Frente a ese torrente, el PP ejerció otra modalidad de resistencia: la de la ausencia argumental. Carmen Navarro subió a la tribuna y eligió la digresión: la corrupción del PSOE, los viejos hits del partido, reproches institucionales. Evitó, deliberadamente, entrar en el nudo del asunto que ocupaba el pleno: la propuesta de repatriación de inmigrantes irregulares y la supresión de la asistencia sanitaria salvo urgencias que Vox debatía.

La maniobra del PP tuvo dos caras.

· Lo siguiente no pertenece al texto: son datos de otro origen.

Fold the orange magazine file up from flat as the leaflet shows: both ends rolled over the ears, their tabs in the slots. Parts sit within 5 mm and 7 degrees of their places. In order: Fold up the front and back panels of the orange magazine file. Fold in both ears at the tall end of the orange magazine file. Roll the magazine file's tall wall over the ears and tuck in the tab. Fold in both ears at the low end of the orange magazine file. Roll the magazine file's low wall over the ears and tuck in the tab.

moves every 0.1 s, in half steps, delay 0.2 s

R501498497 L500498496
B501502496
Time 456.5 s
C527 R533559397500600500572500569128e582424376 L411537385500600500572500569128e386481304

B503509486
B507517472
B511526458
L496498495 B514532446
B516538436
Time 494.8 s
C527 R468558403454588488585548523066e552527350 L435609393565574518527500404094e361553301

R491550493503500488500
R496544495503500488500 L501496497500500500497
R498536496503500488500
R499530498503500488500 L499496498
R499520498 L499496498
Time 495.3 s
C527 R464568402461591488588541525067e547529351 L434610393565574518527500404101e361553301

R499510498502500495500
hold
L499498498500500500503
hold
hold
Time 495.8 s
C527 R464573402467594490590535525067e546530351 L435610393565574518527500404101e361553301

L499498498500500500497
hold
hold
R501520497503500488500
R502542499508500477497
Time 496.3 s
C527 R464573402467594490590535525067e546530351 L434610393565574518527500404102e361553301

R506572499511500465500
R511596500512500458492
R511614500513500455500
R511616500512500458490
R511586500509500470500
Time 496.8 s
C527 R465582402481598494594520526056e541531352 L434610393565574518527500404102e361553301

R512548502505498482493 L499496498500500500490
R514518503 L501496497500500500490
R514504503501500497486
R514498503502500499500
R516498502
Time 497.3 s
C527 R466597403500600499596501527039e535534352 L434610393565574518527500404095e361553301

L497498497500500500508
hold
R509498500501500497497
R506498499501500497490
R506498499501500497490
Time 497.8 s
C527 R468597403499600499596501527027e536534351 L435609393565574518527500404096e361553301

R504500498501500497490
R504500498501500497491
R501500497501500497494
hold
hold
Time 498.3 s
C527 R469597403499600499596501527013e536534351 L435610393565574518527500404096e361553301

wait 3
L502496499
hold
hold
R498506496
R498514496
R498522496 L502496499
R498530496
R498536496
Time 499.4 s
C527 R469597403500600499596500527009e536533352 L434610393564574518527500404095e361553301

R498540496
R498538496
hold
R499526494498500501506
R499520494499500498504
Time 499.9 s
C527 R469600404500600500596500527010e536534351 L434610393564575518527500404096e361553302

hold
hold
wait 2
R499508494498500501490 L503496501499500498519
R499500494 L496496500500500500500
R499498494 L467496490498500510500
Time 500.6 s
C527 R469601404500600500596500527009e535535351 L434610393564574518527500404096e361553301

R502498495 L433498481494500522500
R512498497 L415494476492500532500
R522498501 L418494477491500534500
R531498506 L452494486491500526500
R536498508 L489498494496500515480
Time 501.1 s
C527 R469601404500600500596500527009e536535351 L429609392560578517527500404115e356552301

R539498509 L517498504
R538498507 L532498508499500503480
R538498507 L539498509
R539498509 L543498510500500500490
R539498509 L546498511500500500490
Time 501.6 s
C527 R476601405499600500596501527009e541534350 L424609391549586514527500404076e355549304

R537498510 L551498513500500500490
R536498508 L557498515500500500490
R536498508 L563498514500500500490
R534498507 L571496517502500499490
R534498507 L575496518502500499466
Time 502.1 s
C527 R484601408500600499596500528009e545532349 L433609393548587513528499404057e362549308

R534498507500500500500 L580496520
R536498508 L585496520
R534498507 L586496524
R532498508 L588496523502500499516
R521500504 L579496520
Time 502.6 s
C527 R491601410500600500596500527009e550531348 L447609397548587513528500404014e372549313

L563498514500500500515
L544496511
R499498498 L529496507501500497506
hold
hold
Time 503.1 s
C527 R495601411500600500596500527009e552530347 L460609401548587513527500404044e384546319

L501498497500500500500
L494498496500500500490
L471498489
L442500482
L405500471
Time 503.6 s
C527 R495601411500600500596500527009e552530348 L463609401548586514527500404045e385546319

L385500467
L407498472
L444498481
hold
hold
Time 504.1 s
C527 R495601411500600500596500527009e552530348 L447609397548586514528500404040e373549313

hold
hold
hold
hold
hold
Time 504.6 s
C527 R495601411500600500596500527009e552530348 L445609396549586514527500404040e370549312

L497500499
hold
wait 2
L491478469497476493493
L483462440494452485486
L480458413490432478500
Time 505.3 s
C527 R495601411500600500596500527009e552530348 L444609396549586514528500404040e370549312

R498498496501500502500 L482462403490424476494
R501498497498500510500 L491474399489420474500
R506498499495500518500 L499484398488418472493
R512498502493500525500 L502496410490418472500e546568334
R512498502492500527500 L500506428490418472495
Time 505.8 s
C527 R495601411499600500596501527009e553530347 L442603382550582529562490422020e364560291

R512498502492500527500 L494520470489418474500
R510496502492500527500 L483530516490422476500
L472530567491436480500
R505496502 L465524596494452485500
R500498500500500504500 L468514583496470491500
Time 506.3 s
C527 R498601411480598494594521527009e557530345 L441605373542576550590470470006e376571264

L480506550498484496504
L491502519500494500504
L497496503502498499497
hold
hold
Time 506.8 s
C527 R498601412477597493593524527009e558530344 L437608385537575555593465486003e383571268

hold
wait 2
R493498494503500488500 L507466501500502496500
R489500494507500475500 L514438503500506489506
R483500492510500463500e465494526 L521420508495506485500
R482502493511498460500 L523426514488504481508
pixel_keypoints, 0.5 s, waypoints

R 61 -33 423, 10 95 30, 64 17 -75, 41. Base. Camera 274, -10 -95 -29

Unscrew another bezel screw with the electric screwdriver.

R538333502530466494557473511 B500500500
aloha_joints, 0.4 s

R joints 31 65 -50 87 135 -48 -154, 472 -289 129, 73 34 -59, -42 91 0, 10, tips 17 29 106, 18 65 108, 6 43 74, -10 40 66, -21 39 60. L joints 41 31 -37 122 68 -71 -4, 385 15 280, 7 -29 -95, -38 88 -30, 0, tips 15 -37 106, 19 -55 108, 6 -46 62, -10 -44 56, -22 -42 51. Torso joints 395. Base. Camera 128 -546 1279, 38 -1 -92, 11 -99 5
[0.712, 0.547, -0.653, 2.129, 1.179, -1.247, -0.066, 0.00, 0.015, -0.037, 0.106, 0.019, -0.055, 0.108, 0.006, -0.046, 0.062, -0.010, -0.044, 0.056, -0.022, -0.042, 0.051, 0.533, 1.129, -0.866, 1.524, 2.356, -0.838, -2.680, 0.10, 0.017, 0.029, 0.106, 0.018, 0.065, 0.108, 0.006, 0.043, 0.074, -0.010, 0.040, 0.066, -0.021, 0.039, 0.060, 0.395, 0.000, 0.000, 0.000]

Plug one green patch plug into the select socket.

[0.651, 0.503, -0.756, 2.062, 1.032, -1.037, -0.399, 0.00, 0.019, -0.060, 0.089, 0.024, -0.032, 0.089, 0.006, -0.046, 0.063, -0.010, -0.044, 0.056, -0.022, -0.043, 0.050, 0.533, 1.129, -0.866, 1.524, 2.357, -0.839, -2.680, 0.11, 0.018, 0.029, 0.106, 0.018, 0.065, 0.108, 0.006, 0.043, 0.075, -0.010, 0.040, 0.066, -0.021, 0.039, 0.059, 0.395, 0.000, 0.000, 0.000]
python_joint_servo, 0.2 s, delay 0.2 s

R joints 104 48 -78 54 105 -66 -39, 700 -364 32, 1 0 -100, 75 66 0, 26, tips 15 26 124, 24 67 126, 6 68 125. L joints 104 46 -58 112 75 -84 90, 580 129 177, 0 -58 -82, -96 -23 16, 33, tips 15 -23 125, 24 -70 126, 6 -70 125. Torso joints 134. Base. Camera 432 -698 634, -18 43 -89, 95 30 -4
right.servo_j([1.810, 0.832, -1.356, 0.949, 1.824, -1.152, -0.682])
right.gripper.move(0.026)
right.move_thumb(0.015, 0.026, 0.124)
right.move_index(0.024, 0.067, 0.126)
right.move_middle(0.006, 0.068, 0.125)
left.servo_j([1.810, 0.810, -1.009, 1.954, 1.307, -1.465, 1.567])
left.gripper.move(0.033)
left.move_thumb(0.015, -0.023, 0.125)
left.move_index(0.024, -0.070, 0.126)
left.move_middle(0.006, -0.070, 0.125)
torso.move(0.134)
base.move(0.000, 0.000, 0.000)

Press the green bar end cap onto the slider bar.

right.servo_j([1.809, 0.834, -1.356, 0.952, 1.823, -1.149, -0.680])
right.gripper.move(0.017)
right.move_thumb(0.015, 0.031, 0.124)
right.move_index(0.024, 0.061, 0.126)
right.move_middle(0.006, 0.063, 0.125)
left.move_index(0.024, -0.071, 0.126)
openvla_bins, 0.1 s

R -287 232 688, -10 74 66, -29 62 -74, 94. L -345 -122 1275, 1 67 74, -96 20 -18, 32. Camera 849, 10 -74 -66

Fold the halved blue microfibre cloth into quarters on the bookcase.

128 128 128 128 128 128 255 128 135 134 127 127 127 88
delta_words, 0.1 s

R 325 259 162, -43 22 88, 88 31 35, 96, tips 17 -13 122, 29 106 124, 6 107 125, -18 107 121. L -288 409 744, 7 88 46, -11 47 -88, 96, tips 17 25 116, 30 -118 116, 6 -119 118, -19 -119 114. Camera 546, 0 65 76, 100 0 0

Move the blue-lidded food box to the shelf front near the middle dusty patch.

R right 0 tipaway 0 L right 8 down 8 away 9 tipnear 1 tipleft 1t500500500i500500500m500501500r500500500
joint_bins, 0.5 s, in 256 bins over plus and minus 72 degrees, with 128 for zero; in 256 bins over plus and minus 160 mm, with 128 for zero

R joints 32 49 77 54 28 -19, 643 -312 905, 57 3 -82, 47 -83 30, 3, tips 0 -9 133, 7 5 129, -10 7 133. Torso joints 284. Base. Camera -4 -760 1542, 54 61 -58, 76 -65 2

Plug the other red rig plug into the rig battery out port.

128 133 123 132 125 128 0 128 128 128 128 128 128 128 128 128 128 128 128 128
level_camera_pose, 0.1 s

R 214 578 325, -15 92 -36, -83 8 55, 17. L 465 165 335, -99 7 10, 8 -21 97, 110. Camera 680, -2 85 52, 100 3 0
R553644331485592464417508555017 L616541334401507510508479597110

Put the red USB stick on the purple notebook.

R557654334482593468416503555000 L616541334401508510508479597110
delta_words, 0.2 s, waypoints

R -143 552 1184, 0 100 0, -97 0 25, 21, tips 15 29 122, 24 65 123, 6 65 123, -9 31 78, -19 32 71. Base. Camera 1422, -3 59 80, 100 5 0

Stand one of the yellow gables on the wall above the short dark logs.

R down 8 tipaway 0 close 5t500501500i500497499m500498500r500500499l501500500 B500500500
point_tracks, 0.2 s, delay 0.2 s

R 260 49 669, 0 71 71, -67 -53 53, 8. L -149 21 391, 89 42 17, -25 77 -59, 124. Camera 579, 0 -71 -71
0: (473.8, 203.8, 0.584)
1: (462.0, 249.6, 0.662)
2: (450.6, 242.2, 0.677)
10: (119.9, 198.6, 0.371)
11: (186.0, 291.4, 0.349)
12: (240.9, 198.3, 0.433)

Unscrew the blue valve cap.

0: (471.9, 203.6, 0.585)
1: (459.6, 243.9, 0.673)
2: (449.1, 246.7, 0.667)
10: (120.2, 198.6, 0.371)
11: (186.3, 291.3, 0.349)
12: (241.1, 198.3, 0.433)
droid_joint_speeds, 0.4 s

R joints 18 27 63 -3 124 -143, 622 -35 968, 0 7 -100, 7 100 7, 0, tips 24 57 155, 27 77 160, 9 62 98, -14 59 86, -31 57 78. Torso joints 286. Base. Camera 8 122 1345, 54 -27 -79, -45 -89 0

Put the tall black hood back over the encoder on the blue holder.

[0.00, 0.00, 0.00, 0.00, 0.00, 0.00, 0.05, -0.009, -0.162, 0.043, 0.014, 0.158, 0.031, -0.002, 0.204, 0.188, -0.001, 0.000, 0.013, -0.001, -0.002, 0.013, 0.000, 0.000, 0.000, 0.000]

Por un lado, en lo público, silencio sobre las perlas del discurso ultra; por otro, en lo parlamentario, un no rotundo en la votación que tumbó la moción. Antes había presentado una enmienda alternativa, más suavizada, pero que —según el propio texto y la discusión— asumía la filosofía de la “prioridad nacional” plasmada en el pacto de Extremadura que llevó a María Guardiola a la presidencia autonómica. Vox la rechazó por creer insuficiente su literalidad.

Esa contradicción no es baladí: el PP evita confrontaciones que politicen su relación con la extrema derecha en el pleno, pero acepta en territorios el acuerdo que legitima políticas de exclusión. La escena en la Cámara dejó además otra imagen: parte del hemiciclo ignoró el debate; ERC, Junts y EH Bildu se ausentaron; el PNV advirtió que las propuestas de Vox chocan con el “acervo civilizatorio europeo”; y voces de la izquierda imputaron racismo a los ultras.

Lo ocurrido desnuda una estrategia híbrida que varios partidos practican: en el parlamento nacional, distancia formal; en las autonomías, acomodamiento práctico. Es una fórmula que evita pagar el coste político inmediato del choque mediático pero que instala, simultáneamente, normas y discursos de exclusión en la praxis autonómica. Y es también un aviso: la política del silencio y la omisión tiene efectos, porque deja sin deslegitimar públicamente ideas que otros elevan a programa.

El Congreso dictó, por ahora, una resolución minoritaria: la moción de Vox fue tumbada. Pero la conversación pública, la contienda de ideas y la evidencia de compromisos autonómicos quedan en pie. Y en esa tensión se juega una parte sustancial del porvenir cívico: si se defiende la universalidad de derechos o se abre paso la prioridad por nacionalidad, con sus consecuencias sociales y morales. El ciudadano merece saber qué decide cada fuerza no solo en el voto final, sino en el discurso y en los pactos que firma fuera del foco.